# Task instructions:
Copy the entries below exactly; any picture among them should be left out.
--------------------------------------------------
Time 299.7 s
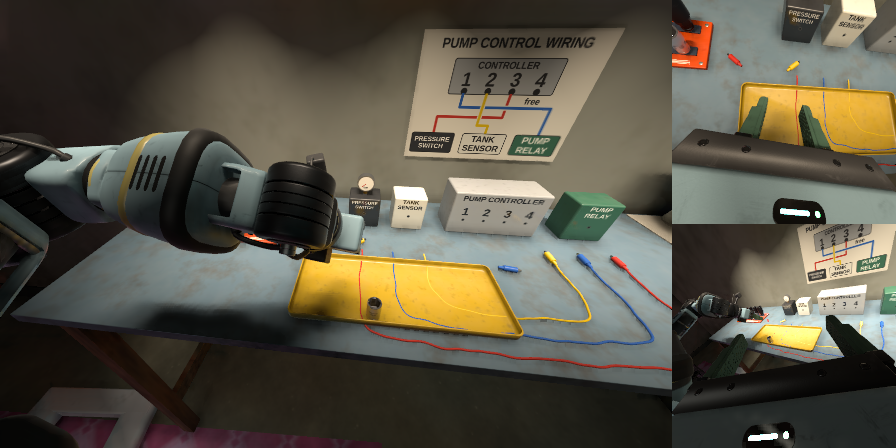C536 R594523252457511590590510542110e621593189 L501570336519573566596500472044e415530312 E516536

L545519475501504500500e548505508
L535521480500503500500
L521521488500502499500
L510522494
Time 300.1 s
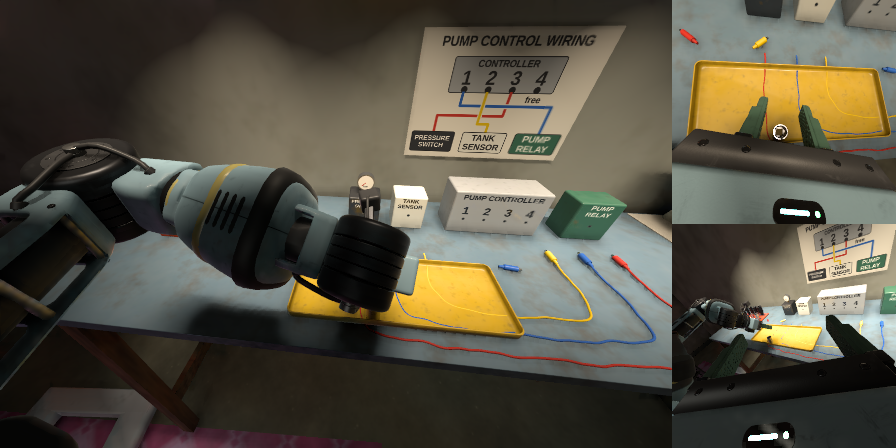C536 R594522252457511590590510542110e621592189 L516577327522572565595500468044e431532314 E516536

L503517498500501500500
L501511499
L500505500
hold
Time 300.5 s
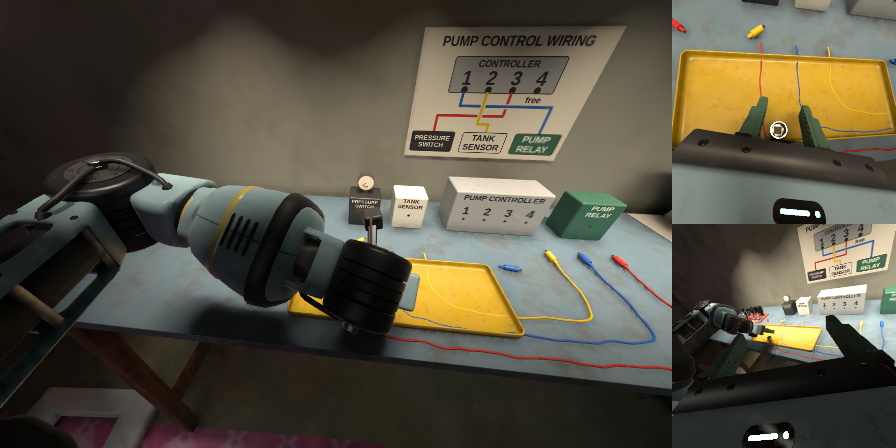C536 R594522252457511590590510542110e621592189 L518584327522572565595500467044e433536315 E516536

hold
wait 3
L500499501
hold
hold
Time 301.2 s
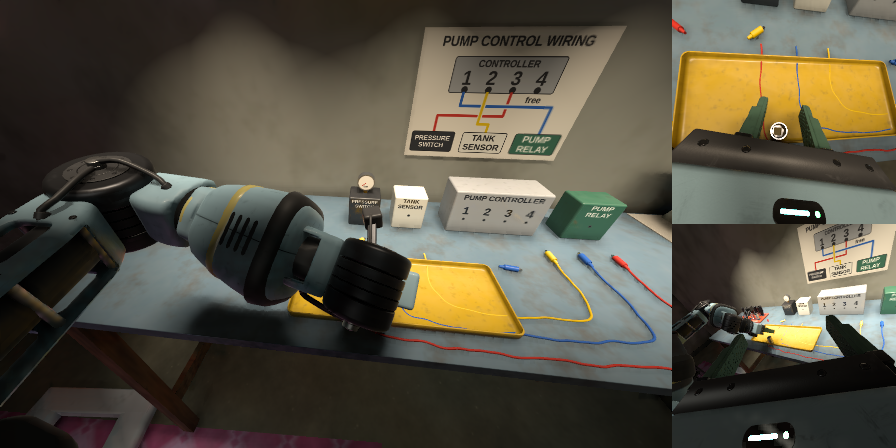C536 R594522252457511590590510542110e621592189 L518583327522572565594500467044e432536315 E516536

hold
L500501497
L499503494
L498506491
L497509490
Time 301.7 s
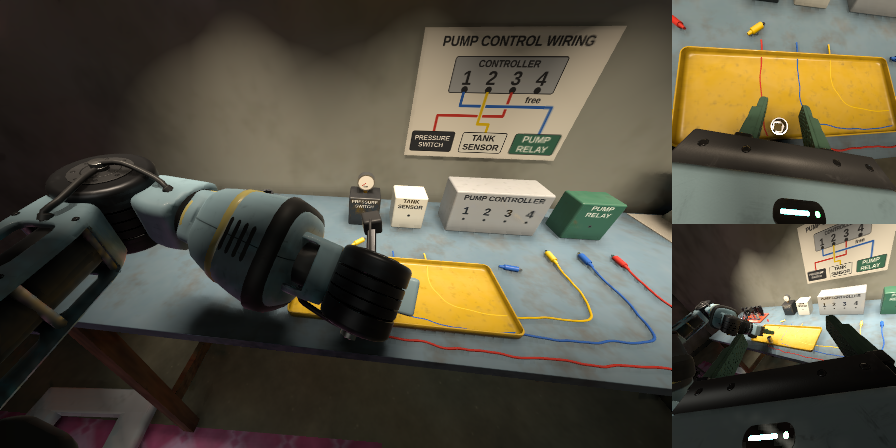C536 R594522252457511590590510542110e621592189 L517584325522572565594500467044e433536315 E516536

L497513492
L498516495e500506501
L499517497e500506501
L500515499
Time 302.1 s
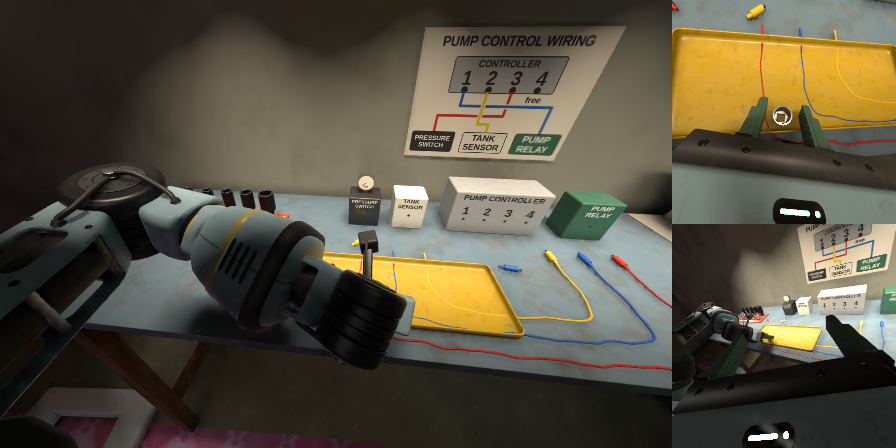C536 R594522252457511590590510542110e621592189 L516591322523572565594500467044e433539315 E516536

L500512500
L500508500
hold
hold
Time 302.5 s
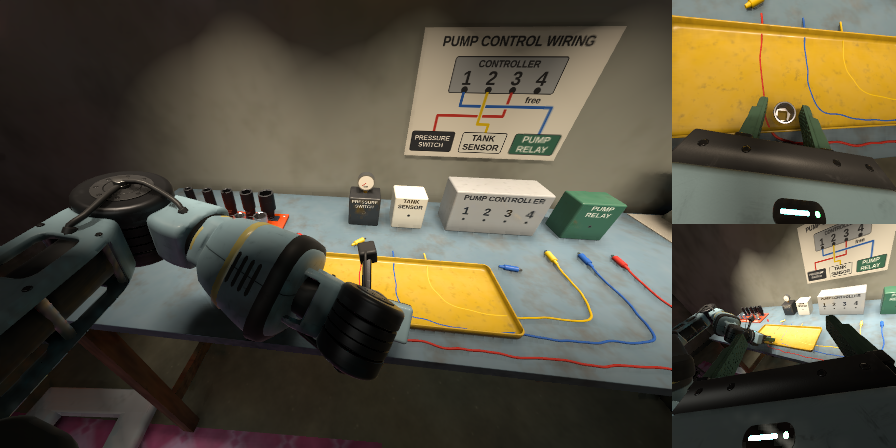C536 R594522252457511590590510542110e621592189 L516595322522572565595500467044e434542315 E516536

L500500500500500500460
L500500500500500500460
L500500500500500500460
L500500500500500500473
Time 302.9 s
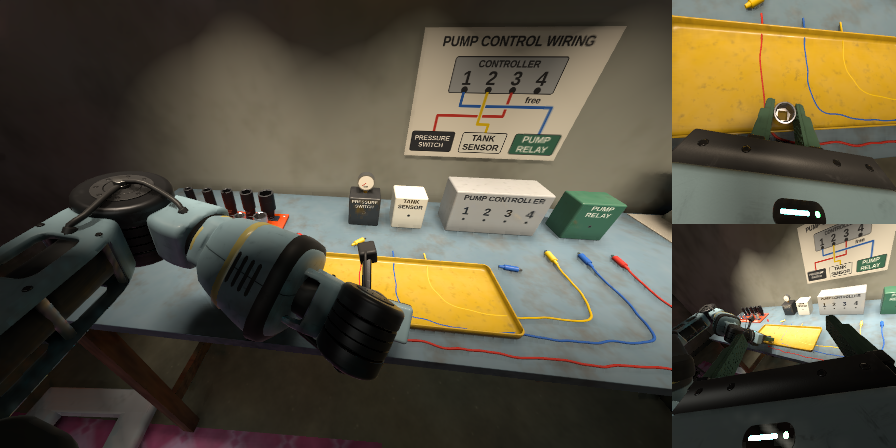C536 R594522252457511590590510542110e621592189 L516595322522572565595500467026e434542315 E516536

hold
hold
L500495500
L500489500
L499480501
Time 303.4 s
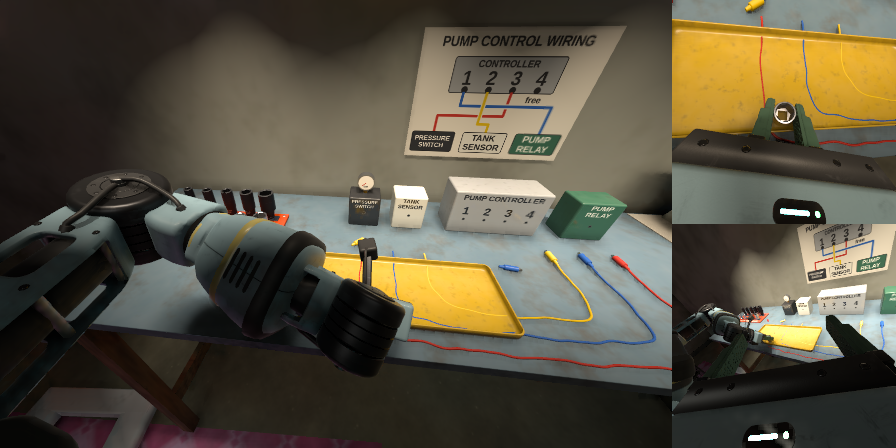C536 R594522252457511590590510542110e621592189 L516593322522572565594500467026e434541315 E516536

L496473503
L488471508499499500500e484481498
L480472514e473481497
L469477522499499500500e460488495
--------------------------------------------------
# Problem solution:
Time 299.7 s
C536 R594523252457511590590510542110e621593189 L501570336519573566596500472044e415530312 E516536

L545519475501504500500e548505508
L535521480500503500500
L521521488500502499500
L510522494
Time 300.1 s
C536 R594522252457511590590510542110e621592189 L516577327522572565595500468044e431532314 E516536

L503517498500501500500
L501511499
L500505500
hold
Time 300.5 s
C536 R594522252457511590590510542110e621592189 L518584327522572565595500467044e433536315 E516536

hold
wait 3
L500499501
hold
hold
Time 301.2 s
C536 R594522252457511590590510542110e621592189 L518583327522572565594500467044e432536315 E516536

hold
L500501497
L499503494
L498506491
L497509490
Time 301.7 s
C536 R594522252457511590590510542110e621592189 L517584325522572565594500467044e433536315 E516536

L497513492
L498516495e500506501
L499517497e500506501
L500515499
Time 302.1 s
C536 R594522252457511590590510542110e621592189 L516591322523572565594500467044e433539315 E516536

L500512500
L500508500
hold
hold
Time 302.5 s
C536 R594522252457511590590510542110e621592189 L516595322522572565595500467044e434542315 E516536

L500500500500500500460
L500500500500500500460
L500500500500500500460
L500500500500500500473
Time 302.9 s
C536 R594522252457511590590510542110e621592189 L516595322522572565595500467026e434542315 E516536

hold
hold
L500495500
L500489500
L499480501
Time 303.4 s
C536 R594522252457511590590510542110e621592189 L516593322522572565594500467026e434541315 E516536

L496473503
L488471508499499500500e484481498
L480472514e473481497
L469477522499499500500e460488495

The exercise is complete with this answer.